Circuit discovery, a key technique in mechanistic interpretability, aims to pinpoint the model components crucial for performing a given task in large language models (LLMs). However, substantial variability in the discovered circuits has raised concerns about reliability. A new paper, "Demystifying Variance in Circuit Discovery of LLMs" by Wu, Tonin, and Cevher, published on arXiv, systematically examines three types of variance and proposes a new method to mitigate one of them.
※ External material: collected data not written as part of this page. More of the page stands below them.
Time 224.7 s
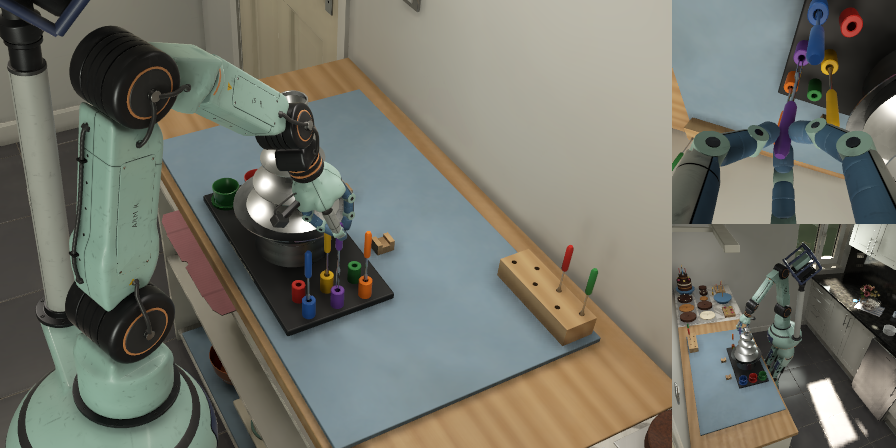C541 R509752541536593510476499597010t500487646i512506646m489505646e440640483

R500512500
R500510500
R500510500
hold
The current state-of-the-art method, EAP-IG, performs well on the metric of (un)faithfulness but suffers from substantial variability. The authors identify three distinct categories of variance:
- Resampling variance: The circuit changes when probing with a new batch of data from the same distribution.
- Rephrasing variance: The discovered circuit shifts when the prompts are rephrased.
- Sample-wise variance: A circuit with low population unfaithfulness exhibits large fluctuations in unfaithfulness across individual samples.
CEAP: A New Method with Theoretical Guarantees
To address resampling variance, the researchers introduce CEAP, an improvement on EAP-IG that includes a theoretical guarantee. According to the paper, CEAP can substantially lessen resampling variance. The method's enhanced stability makes it more reliable for identifying important components across different data samples.
The Challenge of Rephrasing Variance
Rephrasing variance arises because prompts with different templates tend to activate different circuits in the model. The authors argue that this makes it challenging to find a comprehensive circuit that explains and controls the model's behavior on a task expressed in countless templates. They suggest that this phenomenon indicates LLMs may be inherently hard to steer. Interestingly, the paper notes that sparsity, which has been claimed to form more compact and interpretable task circuits, fails to solve this problem.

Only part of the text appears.